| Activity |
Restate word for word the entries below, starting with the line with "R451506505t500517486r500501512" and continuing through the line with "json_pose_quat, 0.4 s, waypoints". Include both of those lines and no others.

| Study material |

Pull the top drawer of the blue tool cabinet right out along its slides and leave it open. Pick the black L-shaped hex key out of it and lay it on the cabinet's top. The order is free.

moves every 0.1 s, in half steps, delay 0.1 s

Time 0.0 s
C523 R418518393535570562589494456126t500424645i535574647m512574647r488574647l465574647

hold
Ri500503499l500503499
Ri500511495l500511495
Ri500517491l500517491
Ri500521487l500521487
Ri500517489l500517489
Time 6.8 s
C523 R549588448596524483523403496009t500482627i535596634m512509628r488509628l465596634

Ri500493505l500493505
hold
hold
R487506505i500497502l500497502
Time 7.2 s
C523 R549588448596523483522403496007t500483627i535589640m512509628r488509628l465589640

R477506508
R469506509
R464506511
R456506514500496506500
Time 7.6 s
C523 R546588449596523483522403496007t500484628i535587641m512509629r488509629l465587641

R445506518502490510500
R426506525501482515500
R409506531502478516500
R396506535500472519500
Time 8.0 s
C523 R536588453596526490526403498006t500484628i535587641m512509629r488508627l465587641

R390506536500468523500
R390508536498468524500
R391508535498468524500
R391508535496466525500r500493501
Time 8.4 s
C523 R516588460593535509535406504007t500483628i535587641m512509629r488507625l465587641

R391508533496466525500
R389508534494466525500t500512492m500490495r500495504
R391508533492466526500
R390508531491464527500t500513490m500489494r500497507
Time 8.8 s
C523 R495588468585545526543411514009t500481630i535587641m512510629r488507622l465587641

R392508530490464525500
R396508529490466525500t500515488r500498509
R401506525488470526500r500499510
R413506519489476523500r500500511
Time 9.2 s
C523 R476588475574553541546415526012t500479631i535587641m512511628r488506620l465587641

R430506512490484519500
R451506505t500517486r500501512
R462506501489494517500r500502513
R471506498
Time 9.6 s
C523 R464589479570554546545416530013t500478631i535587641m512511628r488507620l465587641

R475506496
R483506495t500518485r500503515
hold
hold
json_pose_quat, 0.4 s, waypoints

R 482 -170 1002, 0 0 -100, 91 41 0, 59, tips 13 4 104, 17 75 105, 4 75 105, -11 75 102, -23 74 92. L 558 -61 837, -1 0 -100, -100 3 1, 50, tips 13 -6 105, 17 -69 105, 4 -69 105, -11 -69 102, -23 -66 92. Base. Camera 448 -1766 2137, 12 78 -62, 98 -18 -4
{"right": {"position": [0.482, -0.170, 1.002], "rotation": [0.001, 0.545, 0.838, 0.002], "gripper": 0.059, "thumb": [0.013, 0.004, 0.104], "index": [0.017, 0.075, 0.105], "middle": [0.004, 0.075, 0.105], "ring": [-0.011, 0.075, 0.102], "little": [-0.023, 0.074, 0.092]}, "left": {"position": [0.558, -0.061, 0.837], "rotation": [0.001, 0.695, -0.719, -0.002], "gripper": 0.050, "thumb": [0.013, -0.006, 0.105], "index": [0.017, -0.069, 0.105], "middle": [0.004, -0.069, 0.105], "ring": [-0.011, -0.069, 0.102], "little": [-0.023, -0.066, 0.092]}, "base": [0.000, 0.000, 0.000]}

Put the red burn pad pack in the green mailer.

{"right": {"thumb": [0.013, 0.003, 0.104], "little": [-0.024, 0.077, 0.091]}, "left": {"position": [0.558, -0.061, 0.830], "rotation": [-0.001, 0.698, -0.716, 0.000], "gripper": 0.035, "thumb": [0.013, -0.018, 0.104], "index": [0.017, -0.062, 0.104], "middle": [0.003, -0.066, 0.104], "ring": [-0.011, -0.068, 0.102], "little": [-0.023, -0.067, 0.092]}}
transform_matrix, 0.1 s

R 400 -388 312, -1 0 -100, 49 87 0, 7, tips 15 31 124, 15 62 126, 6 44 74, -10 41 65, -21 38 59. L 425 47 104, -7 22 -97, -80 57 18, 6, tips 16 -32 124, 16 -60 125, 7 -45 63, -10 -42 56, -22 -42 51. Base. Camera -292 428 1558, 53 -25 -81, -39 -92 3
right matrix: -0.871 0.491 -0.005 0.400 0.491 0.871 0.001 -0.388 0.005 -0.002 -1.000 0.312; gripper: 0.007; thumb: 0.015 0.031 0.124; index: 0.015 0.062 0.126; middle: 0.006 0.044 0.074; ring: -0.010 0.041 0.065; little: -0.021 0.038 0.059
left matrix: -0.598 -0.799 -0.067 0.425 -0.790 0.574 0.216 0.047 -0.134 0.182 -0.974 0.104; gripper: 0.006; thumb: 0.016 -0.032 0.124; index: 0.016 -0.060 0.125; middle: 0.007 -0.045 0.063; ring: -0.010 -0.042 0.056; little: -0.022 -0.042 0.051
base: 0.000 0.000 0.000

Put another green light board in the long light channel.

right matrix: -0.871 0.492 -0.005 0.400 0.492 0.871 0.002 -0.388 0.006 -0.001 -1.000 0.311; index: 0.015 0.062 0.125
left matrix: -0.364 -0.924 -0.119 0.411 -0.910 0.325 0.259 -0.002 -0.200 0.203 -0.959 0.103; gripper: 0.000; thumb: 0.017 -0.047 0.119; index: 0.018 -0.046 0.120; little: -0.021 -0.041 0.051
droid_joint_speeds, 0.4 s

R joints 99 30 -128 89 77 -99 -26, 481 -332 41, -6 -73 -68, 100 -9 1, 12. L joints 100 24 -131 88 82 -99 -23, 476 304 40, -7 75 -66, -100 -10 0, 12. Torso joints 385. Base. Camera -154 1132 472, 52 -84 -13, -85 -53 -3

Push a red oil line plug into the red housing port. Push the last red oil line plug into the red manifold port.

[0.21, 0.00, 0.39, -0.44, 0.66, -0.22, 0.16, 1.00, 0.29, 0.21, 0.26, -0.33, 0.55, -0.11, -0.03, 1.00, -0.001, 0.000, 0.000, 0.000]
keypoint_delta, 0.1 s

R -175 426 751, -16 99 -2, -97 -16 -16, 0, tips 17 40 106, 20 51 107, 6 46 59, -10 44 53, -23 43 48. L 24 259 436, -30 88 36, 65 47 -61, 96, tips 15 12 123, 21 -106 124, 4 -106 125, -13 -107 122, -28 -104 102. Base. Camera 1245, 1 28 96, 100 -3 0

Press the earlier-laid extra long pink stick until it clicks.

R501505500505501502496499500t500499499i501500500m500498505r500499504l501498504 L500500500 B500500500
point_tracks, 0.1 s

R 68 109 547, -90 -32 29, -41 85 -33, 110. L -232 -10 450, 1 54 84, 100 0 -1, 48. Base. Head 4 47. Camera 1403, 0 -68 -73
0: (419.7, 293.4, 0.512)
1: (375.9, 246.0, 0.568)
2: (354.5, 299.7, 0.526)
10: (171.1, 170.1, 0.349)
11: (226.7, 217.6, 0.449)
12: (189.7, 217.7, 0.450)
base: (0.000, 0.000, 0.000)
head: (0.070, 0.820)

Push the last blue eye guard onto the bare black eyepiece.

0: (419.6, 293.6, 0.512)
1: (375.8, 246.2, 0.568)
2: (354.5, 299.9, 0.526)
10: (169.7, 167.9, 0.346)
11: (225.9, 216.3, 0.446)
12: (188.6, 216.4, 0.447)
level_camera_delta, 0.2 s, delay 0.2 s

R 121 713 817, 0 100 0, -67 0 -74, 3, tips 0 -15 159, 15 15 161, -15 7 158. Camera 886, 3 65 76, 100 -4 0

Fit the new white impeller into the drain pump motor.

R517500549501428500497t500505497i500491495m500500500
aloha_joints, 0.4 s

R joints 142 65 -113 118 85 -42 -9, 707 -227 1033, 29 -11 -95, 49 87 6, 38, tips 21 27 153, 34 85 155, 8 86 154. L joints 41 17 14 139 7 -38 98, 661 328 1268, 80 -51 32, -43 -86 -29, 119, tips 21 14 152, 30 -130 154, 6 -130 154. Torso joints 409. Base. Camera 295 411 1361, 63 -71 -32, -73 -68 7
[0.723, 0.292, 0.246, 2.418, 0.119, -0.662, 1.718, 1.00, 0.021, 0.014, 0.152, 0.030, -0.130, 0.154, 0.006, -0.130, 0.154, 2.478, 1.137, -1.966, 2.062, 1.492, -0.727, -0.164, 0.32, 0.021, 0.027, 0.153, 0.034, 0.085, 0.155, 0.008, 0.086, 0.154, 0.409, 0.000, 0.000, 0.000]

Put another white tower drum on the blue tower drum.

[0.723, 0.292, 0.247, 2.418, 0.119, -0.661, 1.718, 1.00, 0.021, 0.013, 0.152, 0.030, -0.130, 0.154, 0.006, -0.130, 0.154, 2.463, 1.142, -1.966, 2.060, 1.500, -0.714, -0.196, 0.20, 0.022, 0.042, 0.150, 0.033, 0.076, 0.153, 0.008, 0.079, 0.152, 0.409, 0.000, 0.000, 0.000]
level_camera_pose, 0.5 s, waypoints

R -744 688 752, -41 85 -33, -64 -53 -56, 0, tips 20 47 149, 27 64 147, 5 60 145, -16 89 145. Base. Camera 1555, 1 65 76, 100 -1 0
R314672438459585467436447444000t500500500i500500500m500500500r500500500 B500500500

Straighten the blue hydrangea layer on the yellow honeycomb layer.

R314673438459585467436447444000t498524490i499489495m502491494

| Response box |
R451506505t500517486r500501512
R462506501489494517500r500502513
R471506498
Time 9.6 s
C523 R464589479570554546545416530013t500478631i535587641m512511628r488507620l465587641

R475506496
R483506495t500518485r500503515
hold
hold
json_pose_quat, 0.4 s, waypoints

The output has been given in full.